Als je merkt dat het woord ‘traditie’ bij de leerlingen nog onbekend is, kun je gezamenlijk de betekenis opzoeken of gedurende de les steeds spreken over ‘gewoontes en tradities’ waar ‘traditie’ genoemd staat. In strikte zin is een traditie een gewoonte die over generaties heen wordt overgedragen – maar daar is in principe dus al sprake van wanneer kinderen en hun (groot)ouders er samen bepaalde gewoontes op na houden.
Gespreksregels
Leid het filosoferen in. Maak de kring zo, dat de leerlingen tijdens de les een video kunnen bekijken op het bord. Benoem welke gespreksregels je hanteert in de kring.
Start: ervaringen delen
Bespreek in de groep welke feesttradities de kinderen van huis uit kennen. Dat kan gaan over sinterklaas, kerst of oud en nieuw, maar natuurlijk ook over (licht)feesten uit andere dan de christelijke religies, zoals chanoeka (uit het jodendom), divali (uit het hindoeïsme) of het Mouloudfeest (uit de islam). Verjaardagstradities zijn eveneens een prima voorbeeld.

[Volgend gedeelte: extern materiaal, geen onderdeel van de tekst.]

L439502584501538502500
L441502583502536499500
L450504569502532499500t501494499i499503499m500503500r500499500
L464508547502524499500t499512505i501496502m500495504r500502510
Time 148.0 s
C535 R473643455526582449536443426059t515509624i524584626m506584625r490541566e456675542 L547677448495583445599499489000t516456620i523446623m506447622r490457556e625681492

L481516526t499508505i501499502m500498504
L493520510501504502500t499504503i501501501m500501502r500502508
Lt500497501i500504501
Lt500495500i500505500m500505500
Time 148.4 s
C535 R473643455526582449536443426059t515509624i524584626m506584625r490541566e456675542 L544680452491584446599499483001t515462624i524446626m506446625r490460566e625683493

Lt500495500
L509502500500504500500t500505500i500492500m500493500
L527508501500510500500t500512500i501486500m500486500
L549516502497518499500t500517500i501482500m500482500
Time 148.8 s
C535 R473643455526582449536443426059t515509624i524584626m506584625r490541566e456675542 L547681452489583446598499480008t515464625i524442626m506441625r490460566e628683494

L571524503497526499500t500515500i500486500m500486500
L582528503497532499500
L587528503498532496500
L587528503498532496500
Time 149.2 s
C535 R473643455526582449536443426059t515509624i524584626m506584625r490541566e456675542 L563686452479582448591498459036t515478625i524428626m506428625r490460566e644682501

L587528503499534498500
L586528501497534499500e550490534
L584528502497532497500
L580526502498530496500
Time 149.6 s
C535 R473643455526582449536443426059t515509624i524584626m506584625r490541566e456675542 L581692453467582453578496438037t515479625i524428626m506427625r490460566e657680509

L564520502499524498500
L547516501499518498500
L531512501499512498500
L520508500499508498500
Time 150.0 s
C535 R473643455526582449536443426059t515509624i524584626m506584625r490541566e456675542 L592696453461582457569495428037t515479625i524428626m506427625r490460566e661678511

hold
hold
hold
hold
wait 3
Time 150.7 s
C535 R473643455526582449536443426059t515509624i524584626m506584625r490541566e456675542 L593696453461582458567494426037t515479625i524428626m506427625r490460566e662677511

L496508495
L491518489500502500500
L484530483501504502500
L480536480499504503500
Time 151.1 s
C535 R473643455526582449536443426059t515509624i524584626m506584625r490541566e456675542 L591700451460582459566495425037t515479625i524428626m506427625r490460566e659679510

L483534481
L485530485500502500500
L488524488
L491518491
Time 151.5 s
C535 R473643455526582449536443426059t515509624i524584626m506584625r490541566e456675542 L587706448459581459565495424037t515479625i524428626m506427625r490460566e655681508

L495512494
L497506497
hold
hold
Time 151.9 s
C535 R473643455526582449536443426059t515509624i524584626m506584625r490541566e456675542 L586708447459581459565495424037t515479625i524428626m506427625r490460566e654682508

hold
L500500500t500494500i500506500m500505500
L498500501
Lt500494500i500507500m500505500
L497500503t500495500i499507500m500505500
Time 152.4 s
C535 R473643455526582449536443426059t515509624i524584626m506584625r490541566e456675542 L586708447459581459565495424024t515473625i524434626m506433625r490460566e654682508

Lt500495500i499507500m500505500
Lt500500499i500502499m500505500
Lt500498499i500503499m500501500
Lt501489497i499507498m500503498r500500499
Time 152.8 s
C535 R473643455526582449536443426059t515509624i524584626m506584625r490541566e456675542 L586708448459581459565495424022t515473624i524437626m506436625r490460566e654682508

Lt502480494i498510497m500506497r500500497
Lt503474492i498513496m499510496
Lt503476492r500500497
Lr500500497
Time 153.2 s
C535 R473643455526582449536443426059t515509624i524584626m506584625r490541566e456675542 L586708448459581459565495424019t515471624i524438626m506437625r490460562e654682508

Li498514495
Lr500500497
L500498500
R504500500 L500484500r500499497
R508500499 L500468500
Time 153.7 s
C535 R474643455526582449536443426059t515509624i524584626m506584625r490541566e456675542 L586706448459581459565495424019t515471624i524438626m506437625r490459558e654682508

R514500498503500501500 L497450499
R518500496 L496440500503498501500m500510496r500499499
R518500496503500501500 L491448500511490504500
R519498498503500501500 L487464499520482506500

Geef de leerlingen voldoende tijd om te vertellen, zodat zij op die manier ook leren over elkaars tradities.
Toespitsen: Nederlandse decembertradities
Je kunt vervolgens het gesprek toespitsen op tradities rondom sinterklaas of kerst – omdat op de meeste Nederlandse scholen in december aandacht is voor sinterklaas en kerst.
Stel eerst de vraag: Welke oude tradities horen volgens jullie bij sinterklaas / bij kerst?
Sluit je met je gesprek aan bij sinterklaas? Bekijk dan nu de video op SchoolTV over het schilderij ‘Het Sint-Nicolaasfeest’ van Jan Steen (link). Benoem dat dit een video uit 2017 is.
Sluit je met je gesprek aan bij kerst? Bekijk dan nu de video op SchoolTV over de herkomst van de kerstboom (link).
Stel aansluitend de vraag: Zijn er inmiddels nieuwe tradities bij het sinterklaasfeest / bij het kerstfeest? Welke zijn dat?
Vervolgvragen voor verdieping
Filosofeer tot slot aan de hand van (enkele van) de volgende verdiepende vragen.
- Denk je dat tradities belangrijk zijn? Waarom (niet)?
- Helpen tradities om een feest te vieren? Hoe zou je een feest vieren als je geen tradities had?
- Waarom denk je dat tradities soms veranderen? Is het nodig dat tradities veranderen?
- Is iedereen het ermee eens als tradities veranderen? Waarom is verandering soms moeilijk?
- Welke sinterklaastradities / kersttradities (of tradities van de kinderen thuis) zijn de belangrijkste – welke zouden altijd moeten blijven bestaan?
Afsluiting
Sluit het gesprek af met een korte samenvatting.